Article

Cyber Security Awareness Month Is a Good Time to Review Your Payroll Provider

Cyber security payroll

Regardless of their size or industry, most South African organisations are vulnerable to cyber breaches, not only from outside the company, but from within, too. Payroll data and records are a potential goldmine for cyber criminals because the consequences, should this information fall into the wrong hands, could be catastrophic. Sometimes, with laptop theft for example, it could have a major effect if backups are stolen or if security protocols are not in place.

With October being National Cyber Security Awareness Month, companies need to think about how employees’ personal information could be used to carry out identity theft. They should also consider how the organisation’s accounts might be hacked and/or emptied. Either way, incidents of this nature could quickly become public relations nightmares.

Secure your payroll

Payroll in every organisation has the most sensitive information and making sure it does not fall in the wrong hands is critical. Cyber-attacks are growing, both in terms of frequency and sophistication. One major contributing factor is the move to remote workforces ushered in by Covid-19.

Bad actors are cunning and smart and known to attack when experts are on leave and the business is vulnerable, such as over long weekends or public holidays. There is always a rise in attack attempts during these times, and organisations need to be aware, particularly smaller businesses that do not have the resources for dedicated security teams and the latest technologies. Many companies don’t employ two-factor authentication and rely on passwords alone. Alarmingly, many do not even use passwords.

The effects of working from home on cyber security

Remote work also facilitates successful phishing attacks, not necessarily through work email alone, but through personal accounts accessed via work laptops. People tend to feel more comfortable at home and let their guard down to a certain extent. In addition, they often use multiple personal devices, such as mobiles phones, laptops, and tablets to access the company network and applications. Without two-factor authentication, compromising these devices become child’s play for attackers.

Organisations need to ensure they counter these threats by cyber-proofing all the apps they use, particularly when it comes to payroll.

This is why it is critical for businesses to periodically review and reassess their payroll providers. Make sure your provider has all the top security certifications, such as an ISO 27001 certificate and compliance with the NIST framework. While many companies use hosted applications, this is no guarantee that the provider has passed a formal security certification or sticks to best practices. If a provider does not have these certifications, look elsewhere.
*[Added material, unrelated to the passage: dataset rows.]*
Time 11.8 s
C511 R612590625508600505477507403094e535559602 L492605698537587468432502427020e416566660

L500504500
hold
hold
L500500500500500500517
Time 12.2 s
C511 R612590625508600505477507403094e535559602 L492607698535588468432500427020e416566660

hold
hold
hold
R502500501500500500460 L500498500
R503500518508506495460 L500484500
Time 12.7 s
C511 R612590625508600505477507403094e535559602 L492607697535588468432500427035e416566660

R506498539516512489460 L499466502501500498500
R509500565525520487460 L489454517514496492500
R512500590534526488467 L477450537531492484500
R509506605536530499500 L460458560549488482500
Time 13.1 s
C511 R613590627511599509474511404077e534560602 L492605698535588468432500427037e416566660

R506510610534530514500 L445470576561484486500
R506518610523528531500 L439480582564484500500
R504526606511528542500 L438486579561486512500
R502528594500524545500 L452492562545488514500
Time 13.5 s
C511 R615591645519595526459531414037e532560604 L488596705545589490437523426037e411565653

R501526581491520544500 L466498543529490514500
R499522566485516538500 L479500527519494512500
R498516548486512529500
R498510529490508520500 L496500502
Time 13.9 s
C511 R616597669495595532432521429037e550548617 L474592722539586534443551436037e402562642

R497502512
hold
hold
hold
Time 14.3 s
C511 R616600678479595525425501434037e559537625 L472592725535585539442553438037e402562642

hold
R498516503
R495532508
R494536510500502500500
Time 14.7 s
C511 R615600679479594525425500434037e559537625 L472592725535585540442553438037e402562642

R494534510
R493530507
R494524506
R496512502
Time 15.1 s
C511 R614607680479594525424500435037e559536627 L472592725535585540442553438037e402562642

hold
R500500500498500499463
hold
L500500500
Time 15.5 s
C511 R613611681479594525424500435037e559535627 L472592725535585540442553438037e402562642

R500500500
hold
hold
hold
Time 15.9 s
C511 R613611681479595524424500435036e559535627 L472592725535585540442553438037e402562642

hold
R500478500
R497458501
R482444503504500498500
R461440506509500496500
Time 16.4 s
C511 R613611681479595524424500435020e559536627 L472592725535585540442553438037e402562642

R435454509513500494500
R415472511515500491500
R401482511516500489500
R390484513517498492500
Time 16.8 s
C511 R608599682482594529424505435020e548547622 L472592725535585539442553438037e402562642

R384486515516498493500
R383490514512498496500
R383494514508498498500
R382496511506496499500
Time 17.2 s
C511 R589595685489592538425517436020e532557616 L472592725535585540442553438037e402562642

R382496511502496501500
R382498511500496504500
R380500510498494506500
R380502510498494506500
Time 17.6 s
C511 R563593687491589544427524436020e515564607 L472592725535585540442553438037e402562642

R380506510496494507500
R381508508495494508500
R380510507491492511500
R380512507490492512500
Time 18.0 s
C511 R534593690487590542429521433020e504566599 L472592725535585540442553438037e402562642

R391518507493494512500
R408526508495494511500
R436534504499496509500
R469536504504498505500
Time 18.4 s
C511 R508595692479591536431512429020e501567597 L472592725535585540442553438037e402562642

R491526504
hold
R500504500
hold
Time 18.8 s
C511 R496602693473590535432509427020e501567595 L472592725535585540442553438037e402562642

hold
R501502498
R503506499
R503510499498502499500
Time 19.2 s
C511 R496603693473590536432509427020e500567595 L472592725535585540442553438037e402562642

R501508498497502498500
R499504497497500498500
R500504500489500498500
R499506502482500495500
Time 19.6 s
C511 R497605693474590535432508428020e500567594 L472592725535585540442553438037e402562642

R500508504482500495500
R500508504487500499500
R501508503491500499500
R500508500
Cyber security is a year-round assessment

Although many businesses relook their providers at the start of a new tax year, when it comes to cyber security, there’s no time like the present. The best time to improve your security was a year ago; the second-best time is now. Don’t fall into the trap of waiting for the new tax year to review your payroll provider and security. Ransomware attacks happen every day.

In terms of frequency, it is good to review payroll requirements annually, to ensure that the provider meets the evolving needs of the business, including security protocol, legislation changes, and business changes, such as restructuring or opening new branches abroad.

In reality, sometimes businesses are resistant to change or find it uncomfortable. This is particularly true when a business has an established relationship with a provider. However, business and technology cannot be separated from each other, and it’s foolish to endanger the business for the sake of a comfortable relationship.

Changing a payroll provider can be a painful exercise, and one that requires time and resources. However, remaining with a provider that uses outdated technology puts the business at risk, and far outweighs the effort and time it will take to opt for a security-conscious and innovative technology provider instead.

How to choose your payroll provider

So, what should companies look for when choosing a new payroll and HR provider? Firstly, ensure your provider suits your business. If you have a cloud-first strategy, never compromise with hosted solutions, and ensure you have a long-term view. Secondly, make sure the solution is scalable in both directions, as this will enable the flexibility needed to adapt to changing business needs.

Then, ensure your provider’s technology stack has a long-term ‘shelf-life’. Although legacy solutions might have a mature product, they will never offer the benefits of cloud solutions, because legacy technology simply does not allow for it. Also, look for an agile implementation approach, and one with tools that can clean up your data to maximise the full benefits.

Next, employee and manager self-service should be non-negotiable, enabling staff members to be more efficient and managers to simplify and streamline what would normally be mundane and repetitive tasks.

Moreover, ensure after-care support from the service provider, bearing in mind that support should have the required legislative, payroll and HR experience to support your product. Look out for costing models that are truly consumption-based, not feature-based.

Carry out a thorough investigation of multiple service providers before choosing one. Consult reference sites to ensure the size and complexity of your business can be adequately catered for. Ease-of-use and maintenance should never be underestimated. Don’t invest in software with expensive maintenance costs where changes and updates depend on the service provider. Make sure the roll-out and success of the product are in your hands.